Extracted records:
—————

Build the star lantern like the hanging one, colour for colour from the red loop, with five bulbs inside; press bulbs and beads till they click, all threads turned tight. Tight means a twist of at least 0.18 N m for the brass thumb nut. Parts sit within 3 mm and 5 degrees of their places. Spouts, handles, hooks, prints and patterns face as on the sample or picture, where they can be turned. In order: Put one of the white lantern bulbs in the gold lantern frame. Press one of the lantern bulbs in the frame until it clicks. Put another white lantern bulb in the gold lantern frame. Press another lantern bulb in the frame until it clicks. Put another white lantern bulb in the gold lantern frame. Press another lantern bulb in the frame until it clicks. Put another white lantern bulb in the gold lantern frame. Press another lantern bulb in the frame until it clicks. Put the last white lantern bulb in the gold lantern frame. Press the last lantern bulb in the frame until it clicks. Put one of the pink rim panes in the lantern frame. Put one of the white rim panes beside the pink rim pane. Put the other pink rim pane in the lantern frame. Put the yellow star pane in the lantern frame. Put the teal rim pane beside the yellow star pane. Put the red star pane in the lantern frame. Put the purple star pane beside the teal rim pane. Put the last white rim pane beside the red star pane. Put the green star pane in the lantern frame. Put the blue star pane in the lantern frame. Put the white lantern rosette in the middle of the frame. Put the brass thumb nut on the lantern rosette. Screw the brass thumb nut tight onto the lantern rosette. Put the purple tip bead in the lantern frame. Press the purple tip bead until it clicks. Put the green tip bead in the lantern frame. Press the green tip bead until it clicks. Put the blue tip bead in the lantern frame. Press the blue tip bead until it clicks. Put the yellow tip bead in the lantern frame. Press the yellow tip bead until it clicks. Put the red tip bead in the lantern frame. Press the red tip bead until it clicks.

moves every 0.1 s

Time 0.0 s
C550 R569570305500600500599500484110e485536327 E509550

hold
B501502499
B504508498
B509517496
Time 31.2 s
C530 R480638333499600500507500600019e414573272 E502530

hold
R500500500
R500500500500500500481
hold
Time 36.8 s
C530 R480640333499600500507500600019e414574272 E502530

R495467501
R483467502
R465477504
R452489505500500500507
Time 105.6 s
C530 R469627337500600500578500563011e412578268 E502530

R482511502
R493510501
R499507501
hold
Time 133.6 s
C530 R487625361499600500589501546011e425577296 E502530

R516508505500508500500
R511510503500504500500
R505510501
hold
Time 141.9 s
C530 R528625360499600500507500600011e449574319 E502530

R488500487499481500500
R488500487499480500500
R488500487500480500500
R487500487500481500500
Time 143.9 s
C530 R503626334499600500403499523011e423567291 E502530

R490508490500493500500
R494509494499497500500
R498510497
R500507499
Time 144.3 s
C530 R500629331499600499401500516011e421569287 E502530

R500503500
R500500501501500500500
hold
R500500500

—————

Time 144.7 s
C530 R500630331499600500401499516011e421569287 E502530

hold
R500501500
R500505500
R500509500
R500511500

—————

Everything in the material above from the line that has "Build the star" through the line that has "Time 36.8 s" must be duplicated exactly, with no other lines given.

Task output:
Build the star lantern like the hanging one, colour for colour from the red loop, with five bulbs inside; press bulbs and beads till they click, all threads turned tight. Tight means a twist of at least 0.18 N m for the brass thumb nut. Parts sit within 3 mm and 5 degrees of their places. Spouts, handles, hooks, prints and patterns face as on the sample or picture, where they can be turned. In order: Put one of the white lantern bulbs in the gold lantern frame. Press one of the lantern bulbs in the frame until it clicks. Put another white lantern bulb in the gold lantern frame. Press another lantern bulb in the frame until it clicks. Put another white lantern bulb in the gold lantern frame. Press another lantern bulb in the frame until it clicks. Put another white lantern bulb in the gold lantern frame. Press another lantern bulb in the frame until it clicks. Put the last white lantern bulb in the gold lantern frame. Press the last lantern bulb in the frame until it clicks. Put one of the pink rim panes in the lantern frame. Put one of the white rim panes beside the pink rim pane. Put the other pink rim pane in the lantern frame. Put the yellow star pane in the lantern frame. Put the teal rim pane beside the yellow star pane. Put the red star pane in the lantern frame. Put the purple star pane beside the teal rim pane. Put the last white rim pane beside the red star pane. Put the green star pane in the lantern frame. Put the blue star pane in the lantern frame. Put the white lantern rosette in the middle of the frame. Put the brass thumb nut on the lantern rosette. Screw the brass thumb nut tight onto the lantern rosette. Put the purple tip bead in the lantern frame. Press the purple tip bead until it clicks. Put the green tip bead in the lantern frame. Press the green tip bead until it clicks. Put the blue tip bead in the lantern frame. Press the blue tip bead until it clicks. Put the yellow tip bead in the lantern frame. Press the yellow tip bead until it clicks. Put the red tip bead in the lantern frame. Press the red tip bead until it clicks.

moves every 0.1 s

Time 0.0 s
C550 R569570305500600500599500484110e485536327 E509550

hold
B501502499
B504508498
B509517496
Time 31.2 s
C530 R480638333499600500507500600019e414573272 E502530

hold
R500500500
R500500500500500500481
hold
Time 36.8 s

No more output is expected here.